In view of the above, it is an object of the present invention to provide a stacked workpiece molding method and a stacked workpiece molding device that can suppress the manufacturing costs of the stacked workpiece and the mold and improve the maintainability.

Solution to Problem

[1] In order to achieve the above object, a stacked workpiece molding method of the present invention is a stacked workpiece molding method for molding a stacked workpiece by bonding a sheet material to a workpiece body using a stacked workpiece molding device including:
a first mold configured to suck and hold the workpiece body; and
a second mold configured to have on an inner surface a pattern that can be transferred to a surface of the sheet material stacked on the workpiece body and press the sheet material against the workpiece body;
the method including:
a transfer step of causing the sheet material to be stuck to the second mold and transferring the pattern onto the sheet material, in which
the second mold includes a through-hole that extends to be opened and positioned at a peripheral edge of the workpiece body,
the through-hole is connected to a first suction device that sucks the sheet material,
the first mold includes a suction hole that extends to be opened at a portion that contacts the workpiece body,
the suction hole is connected to a second suction device that sucks the workpiece body, and
in a bonding step of bonding the sheet material to the workpiece body, a suction force in the through-hole by the first suction device is set stronger than a suction force in the suction hole by the second suction device.
According to the present invention, since the sheet material at the peripheral edge of the workpiece body is sucked by the first suction device, it is not necessary to arrange the shutter device at the peripheral edge of the workpiece body. Thus, the stacked workpiece molding method can be provided in which the stacked workpiece can be molded using a sheet material that is small because the shutter device can be omitted and the manufacturing cost of the stacked workpiece can be suppressed. Further, since the structure of the mold can be simplified as compared with the case where the shutter device is provided, the mold manufacturing cost can be suppressed, and the maintainability can also be improved.
[2] Further, in the present invention, it is preferable that the second mold includes an ejection hole that extends to be positioned at a central portion of the workpiece body,
the ejection hole is connected to a gas supply device that supplies a gas to detach the sheet material from the inner surface of the second mold,
one mold of the first mold and the second mold includes a mold-side projection that projects toward the other mold so as to surround the through-hole, and
in the bonding step of bonding the sheet material to the workpiece body, the gas is supplied from the gas supply device to the surface of the sheet material through the ejection hole to separate the sheet material from the second mold at the central portion of the workpiece body.
When the sheet material is separated from the second mold by supplying the gas to the surface of the sheet material from the gas supply device through the ejection hole in the bonding step, when the gas supplied to the surface of the sheet material flows directly into the through-hole and is sucked by the first suction device, the sheet material suction performance by the first suction device deteriorates.
Therefore, when the mold-side projection is provided so as to surround the through-hole as described above, it is possible to suppress or prevent the gas supplied from the gas supply device to the surface of the sheet material from flowing into the through-hole, and it is possible to suppress or prevent the deterioration of the sheet material suction performance by the first suction device.
[3] Further, in the present invention, it is preferable that the mold-side projection is provided on the first mold.
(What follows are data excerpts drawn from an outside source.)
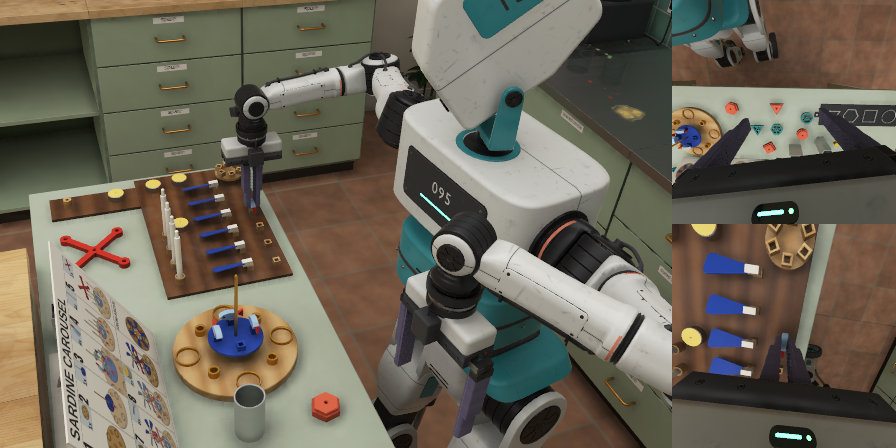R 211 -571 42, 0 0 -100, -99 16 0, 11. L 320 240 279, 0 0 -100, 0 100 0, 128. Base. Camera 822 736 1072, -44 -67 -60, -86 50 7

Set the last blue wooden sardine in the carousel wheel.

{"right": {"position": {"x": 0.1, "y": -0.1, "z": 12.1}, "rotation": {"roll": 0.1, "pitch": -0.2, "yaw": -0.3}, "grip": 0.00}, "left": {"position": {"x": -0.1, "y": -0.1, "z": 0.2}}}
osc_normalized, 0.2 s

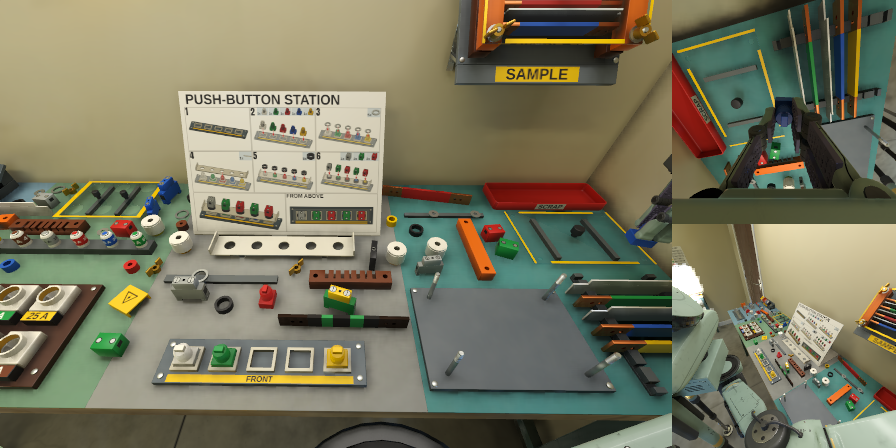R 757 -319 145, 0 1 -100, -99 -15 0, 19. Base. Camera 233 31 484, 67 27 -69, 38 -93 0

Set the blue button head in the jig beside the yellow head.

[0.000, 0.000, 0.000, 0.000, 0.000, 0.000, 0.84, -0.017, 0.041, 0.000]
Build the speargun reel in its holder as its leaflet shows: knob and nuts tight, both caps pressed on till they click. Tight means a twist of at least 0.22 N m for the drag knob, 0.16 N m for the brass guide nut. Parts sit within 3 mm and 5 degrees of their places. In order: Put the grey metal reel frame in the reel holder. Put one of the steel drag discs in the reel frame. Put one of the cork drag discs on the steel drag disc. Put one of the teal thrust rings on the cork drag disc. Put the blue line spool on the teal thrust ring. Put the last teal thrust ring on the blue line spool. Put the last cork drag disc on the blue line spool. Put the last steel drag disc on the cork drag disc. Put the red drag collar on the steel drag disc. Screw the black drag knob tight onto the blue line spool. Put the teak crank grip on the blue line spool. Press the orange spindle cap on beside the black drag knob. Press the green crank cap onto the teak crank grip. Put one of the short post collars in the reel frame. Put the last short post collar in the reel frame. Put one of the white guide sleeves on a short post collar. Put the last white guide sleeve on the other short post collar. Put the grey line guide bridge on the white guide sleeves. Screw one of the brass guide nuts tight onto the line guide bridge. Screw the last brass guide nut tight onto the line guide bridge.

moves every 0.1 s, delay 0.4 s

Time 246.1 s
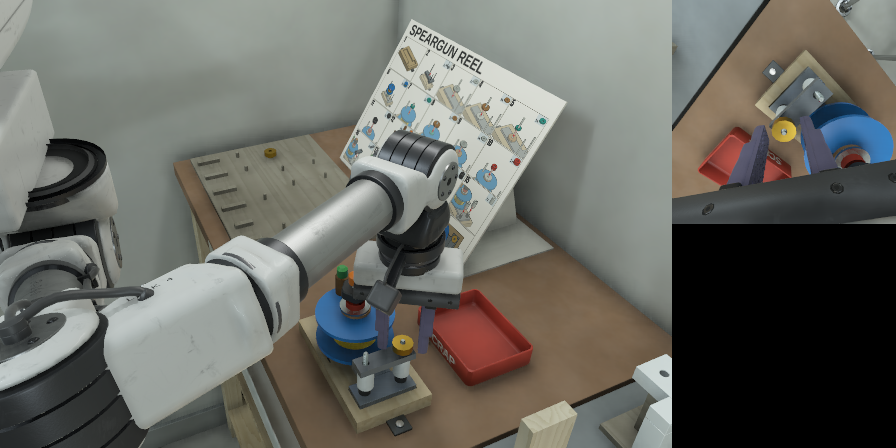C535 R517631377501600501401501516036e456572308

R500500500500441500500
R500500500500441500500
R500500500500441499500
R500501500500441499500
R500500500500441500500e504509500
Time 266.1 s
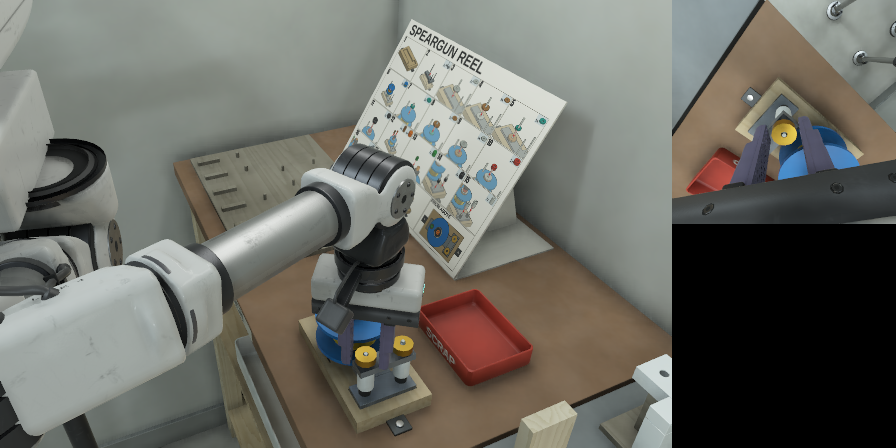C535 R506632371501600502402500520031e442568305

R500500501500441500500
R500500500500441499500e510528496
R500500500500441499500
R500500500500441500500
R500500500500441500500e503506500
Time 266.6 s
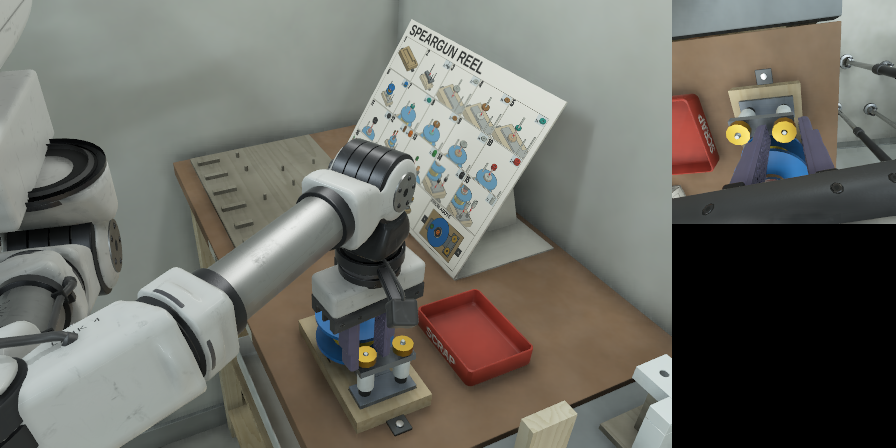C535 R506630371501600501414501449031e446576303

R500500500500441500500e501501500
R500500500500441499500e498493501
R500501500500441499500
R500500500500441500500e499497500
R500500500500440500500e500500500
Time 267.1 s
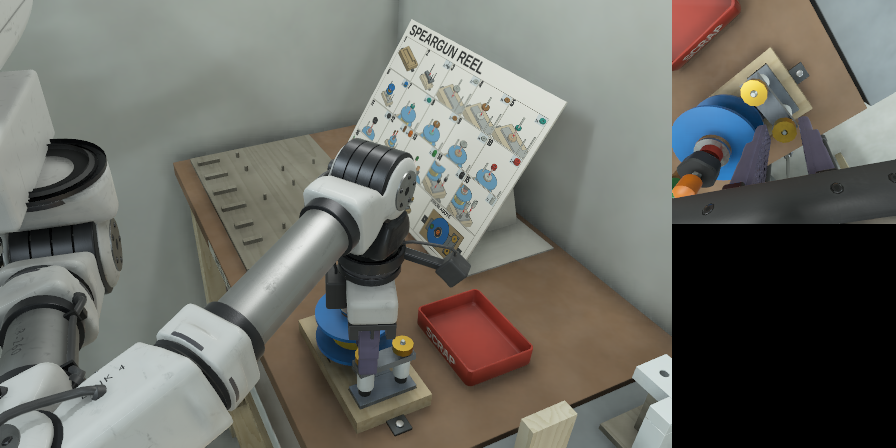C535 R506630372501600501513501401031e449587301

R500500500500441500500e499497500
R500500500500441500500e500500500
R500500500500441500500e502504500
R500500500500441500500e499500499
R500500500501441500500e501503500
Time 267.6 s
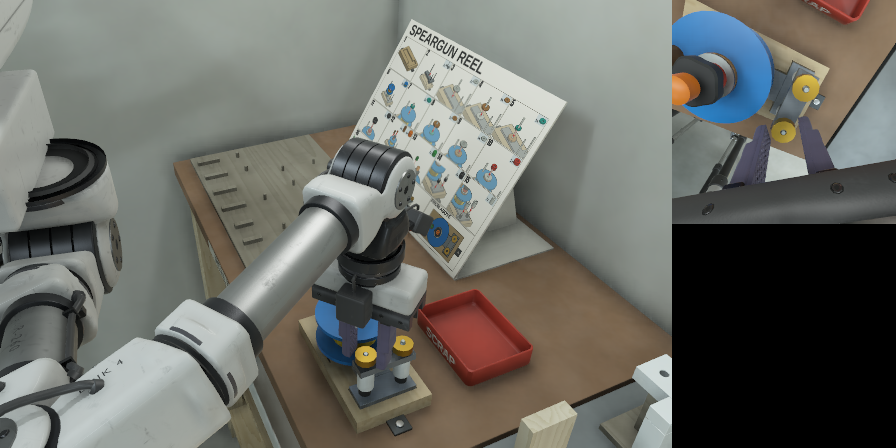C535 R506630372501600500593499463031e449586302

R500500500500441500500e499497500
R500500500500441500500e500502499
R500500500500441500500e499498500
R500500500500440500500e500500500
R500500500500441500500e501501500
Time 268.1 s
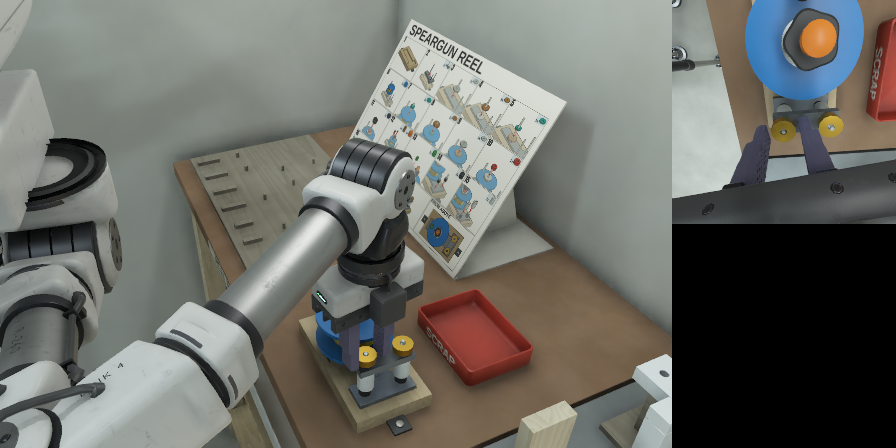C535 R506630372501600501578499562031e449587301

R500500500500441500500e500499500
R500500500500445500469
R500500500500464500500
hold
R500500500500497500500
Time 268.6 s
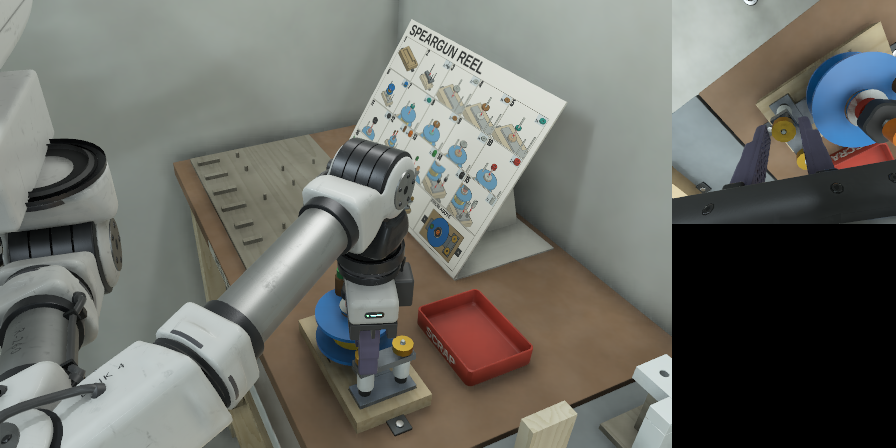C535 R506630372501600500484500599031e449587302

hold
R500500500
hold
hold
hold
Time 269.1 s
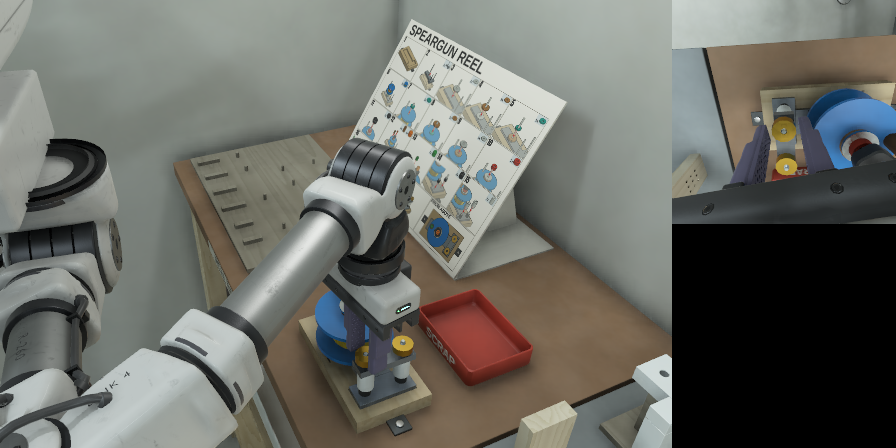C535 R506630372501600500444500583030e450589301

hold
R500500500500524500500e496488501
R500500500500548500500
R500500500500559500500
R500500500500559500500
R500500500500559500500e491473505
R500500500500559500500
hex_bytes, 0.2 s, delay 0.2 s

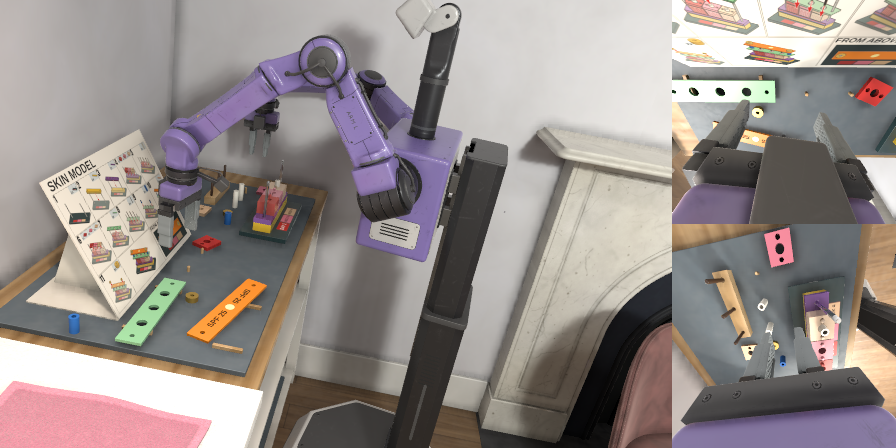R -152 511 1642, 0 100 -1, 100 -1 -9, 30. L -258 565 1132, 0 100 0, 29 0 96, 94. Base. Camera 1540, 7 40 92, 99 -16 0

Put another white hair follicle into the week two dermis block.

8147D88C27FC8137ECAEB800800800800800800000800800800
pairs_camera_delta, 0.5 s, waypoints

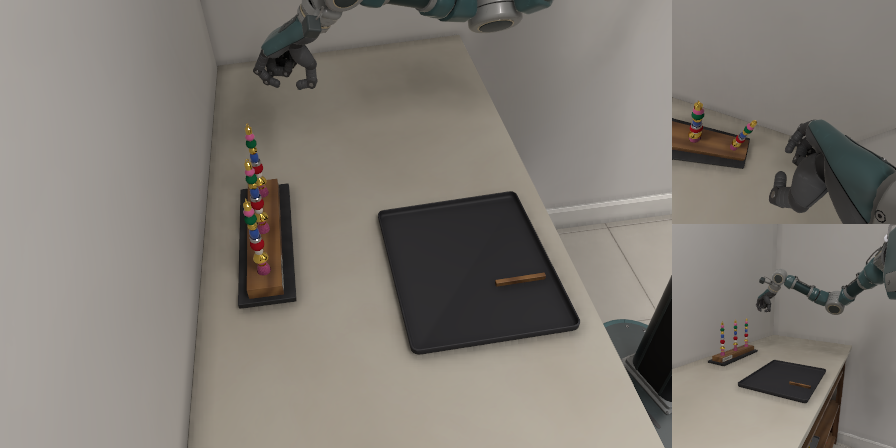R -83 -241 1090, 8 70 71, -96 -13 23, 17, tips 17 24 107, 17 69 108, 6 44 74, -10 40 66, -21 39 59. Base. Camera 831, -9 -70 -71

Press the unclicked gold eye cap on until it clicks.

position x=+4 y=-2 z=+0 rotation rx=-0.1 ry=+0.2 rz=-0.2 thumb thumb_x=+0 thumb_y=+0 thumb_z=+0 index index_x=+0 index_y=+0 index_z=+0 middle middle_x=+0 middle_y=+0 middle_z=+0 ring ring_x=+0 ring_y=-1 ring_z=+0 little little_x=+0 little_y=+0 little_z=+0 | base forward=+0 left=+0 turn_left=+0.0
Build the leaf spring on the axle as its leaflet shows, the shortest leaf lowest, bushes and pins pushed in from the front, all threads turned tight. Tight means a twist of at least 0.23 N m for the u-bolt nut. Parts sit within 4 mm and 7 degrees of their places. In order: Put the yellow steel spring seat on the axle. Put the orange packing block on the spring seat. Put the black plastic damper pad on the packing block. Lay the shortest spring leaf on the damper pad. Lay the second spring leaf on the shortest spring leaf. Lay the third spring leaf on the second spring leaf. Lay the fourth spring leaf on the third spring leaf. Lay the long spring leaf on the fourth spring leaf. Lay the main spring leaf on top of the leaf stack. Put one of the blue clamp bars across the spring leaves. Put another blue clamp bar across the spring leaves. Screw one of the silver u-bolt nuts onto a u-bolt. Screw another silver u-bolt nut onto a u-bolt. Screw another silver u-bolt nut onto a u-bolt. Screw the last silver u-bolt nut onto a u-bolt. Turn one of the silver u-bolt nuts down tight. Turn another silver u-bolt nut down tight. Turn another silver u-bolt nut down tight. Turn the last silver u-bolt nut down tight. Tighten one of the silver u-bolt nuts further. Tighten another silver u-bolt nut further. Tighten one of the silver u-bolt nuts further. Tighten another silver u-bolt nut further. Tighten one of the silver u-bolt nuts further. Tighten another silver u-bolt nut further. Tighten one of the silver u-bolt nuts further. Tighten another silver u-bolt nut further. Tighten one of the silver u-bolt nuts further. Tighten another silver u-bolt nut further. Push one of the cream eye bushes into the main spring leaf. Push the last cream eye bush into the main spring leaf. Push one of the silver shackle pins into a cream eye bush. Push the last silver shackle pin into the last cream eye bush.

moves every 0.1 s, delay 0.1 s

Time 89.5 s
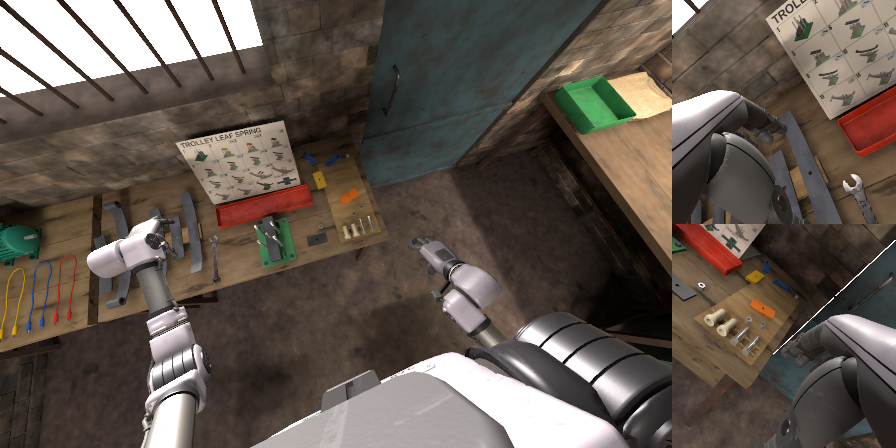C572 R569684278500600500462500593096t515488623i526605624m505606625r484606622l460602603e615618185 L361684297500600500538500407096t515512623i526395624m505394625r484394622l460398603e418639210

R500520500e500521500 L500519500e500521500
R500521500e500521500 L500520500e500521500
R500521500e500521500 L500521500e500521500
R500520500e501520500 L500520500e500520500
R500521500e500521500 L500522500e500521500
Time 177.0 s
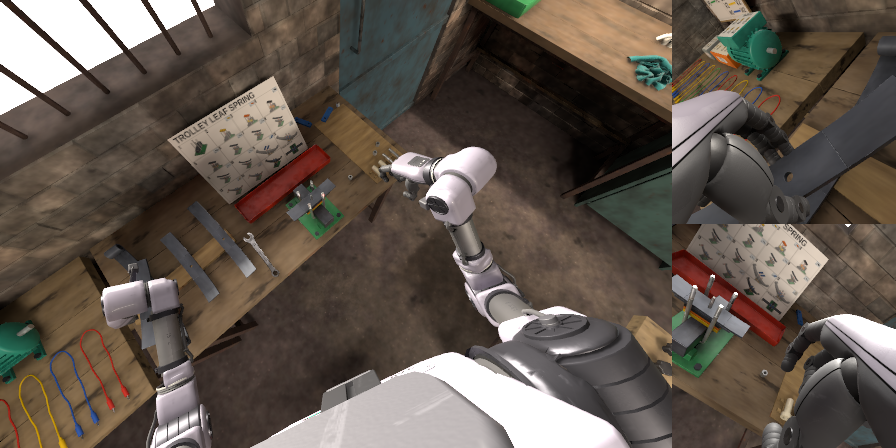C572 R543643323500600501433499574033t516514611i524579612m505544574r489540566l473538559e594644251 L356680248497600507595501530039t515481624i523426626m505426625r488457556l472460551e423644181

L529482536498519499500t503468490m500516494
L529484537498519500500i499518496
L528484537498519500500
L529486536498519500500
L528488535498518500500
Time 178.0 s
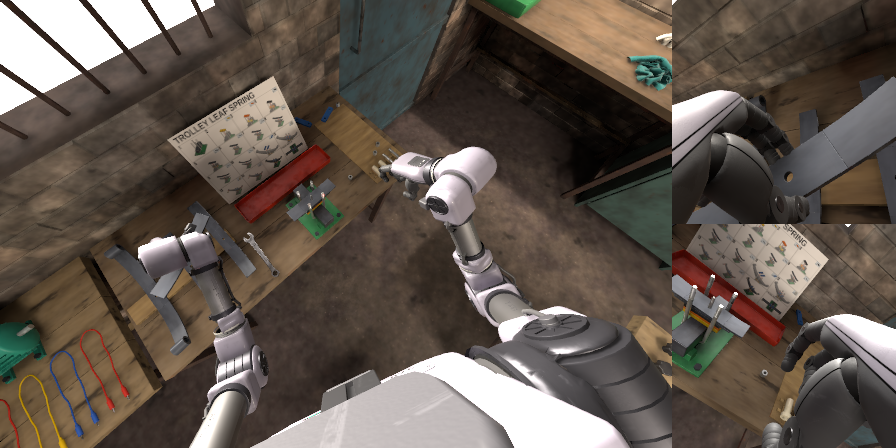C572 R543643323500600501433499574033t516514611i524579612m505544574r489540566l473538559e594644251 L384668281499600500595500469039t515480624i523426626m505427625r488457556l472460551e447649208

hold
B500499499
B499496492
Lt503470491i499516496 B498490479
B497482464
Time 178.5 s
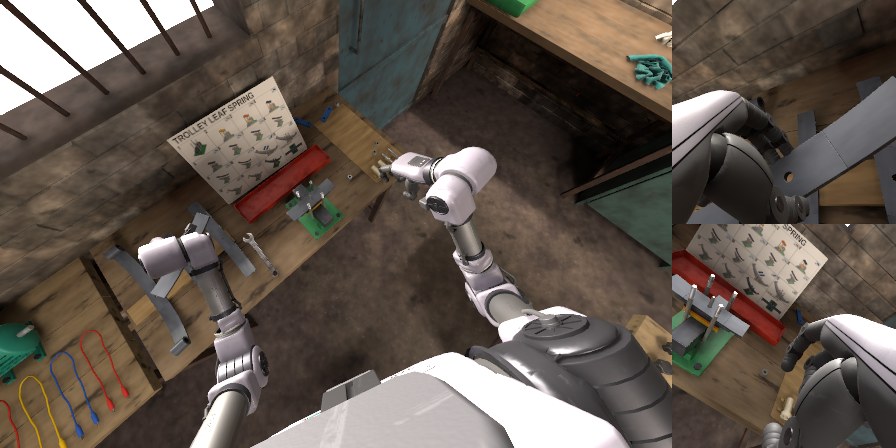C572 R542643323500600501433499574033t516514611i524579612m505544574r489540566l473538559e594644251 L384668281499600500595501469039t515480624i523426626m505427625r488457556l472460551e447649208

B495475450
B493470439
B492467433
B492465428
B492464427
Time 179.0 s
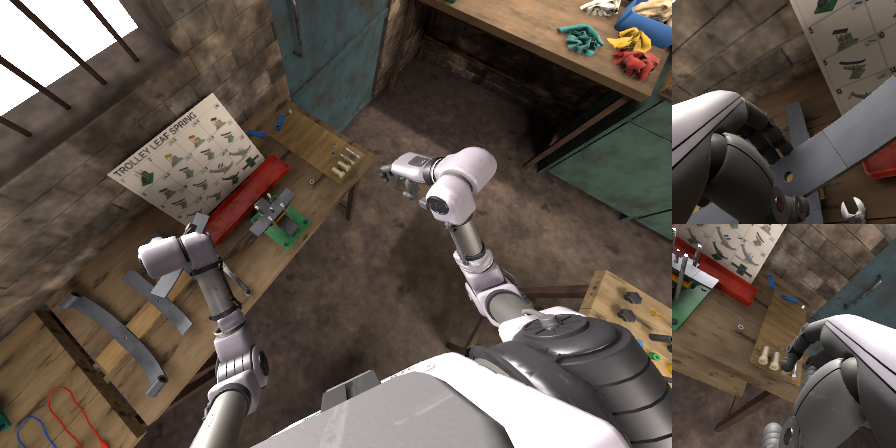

According to the present invention, since the mold-side projection is provided on the first mold, but not provided on the second mold, it is possible to prevent the pattern of the inner surface of the second mold from being not appropriately transferred to the sheet material by the mold-side projection.
[4] Further, the stacked workpiece molding device of the present invention is a stacked workpiece molding device including:
a first mold configured to suck and hold a workpiece body; and
a second mold configured to have on an inner surface a pattern that can be transferred to a surface of a sheet material stacked on the workpiece body and press the sheet material against the workpiece body, in which
the second mold includes a through-hole that extends to be opened and positioned at a peripheral edge of the workpiece body,
the through-hole is connected to a first suction device that sucks the sheet material,
the first mold includes a suction hole for sucking the workpiece body,
the suction hole is connected to a second suction device, and
the stacked workpiece molding device includes a control unit that sets suction forces of the first suction device and the second suction device.
According to the present invention, since the sheet material at the peripheral edge of the workpiece body is sucked by the first suction device, it is not necessary to arrange the shutter device at the peripheral edge of the workpiece body. Thus, the stacked workpiece molding device can be provided in which the stacked workpiece can be molded using a sheet material that is small because the shutter device can be omitted and the manufacturing cost of the stacked workpiece can be suppressed. Further, since the structure of the mold can be simplified as compared with the case where the shutter device is provided, the mold manufacturing cost can be suppressed, and the maintainability can also be improved.
[5] Further, in the stacked workpiece molding device of the present invention, it is preferable that the control unit sets the suction force in the through-hole by the first suction device to be stronger than the suction force in the suction hole by the second suction device in a bonding step of bonding the sheet material to the workpiece body.
According to the present invention, since the sheet material at the peripheral edge of the workpiece body is sucked by the first suction device, it is not necessary to arrange the shutter device at the peripheral edge of the workpiece body. Thus, the stacked workpiece molding device can be provided in which the stacked workpiece can be molded using a sheet material that is small because the shutter device can be omitted and the manufacturing cost of the stacked workpiece can be suppressed. Further, since the structure of the mold can be simplified as compared with the case where the shutter device is provided, the mold manufacturing cost can be suppressed, and the maintainability can also be improved.
[6, 7] Further, in the present invention, it is preferable that the second mold includes an ejection hole that extends to be positioned at a central portion of the workpiece body,
the ejection hole is connected to a gas supply device that supplies gas to detach the sheet material from the inner surface of the second mold,
one mold of the first mold and the second mold includes a mold-side projection that projects toward the other mold so as to surround the through-hole, and
the control unit, in the bonding step of bonding the sheet material to the workpiece body, supplies the gas from the gas supply device to the surface of the sheet material through the ejection hole to separate the sheet material from the second mold at the central portion of the workpiece body.
When the sheet material is separated from the second mold by supplying the gas to the surface of the sheet material from the gas supply device through the ejection hole in the bonding step, when the gas supplied to the surface of the sheet material flows directly into the through-hole and is sucked by the first suction device, the sheet material suction performance by the first suction device deteriorates.
Therefore, when the mold-side projection is provided so as to surround the through-hole as described above, it is possible to suppress or prevent the gas supplied from the gas supply device to the surface of the sheet material from flowing into the through-hole, and it is possible to suppress or prevent the deterioration of the sheet material suction performance by the first suction device.
[8, 9] Further, in the present invention, it is preferable that the mold-side projection is provided on the first mold. According to the present invention, since the mold-side projection is provided on the first mold, but not provided on the second mold, it is possible to prevent the pattern of the inner surface of the second mold from being not appropriately transferred to the sheet material by the mold-side projection.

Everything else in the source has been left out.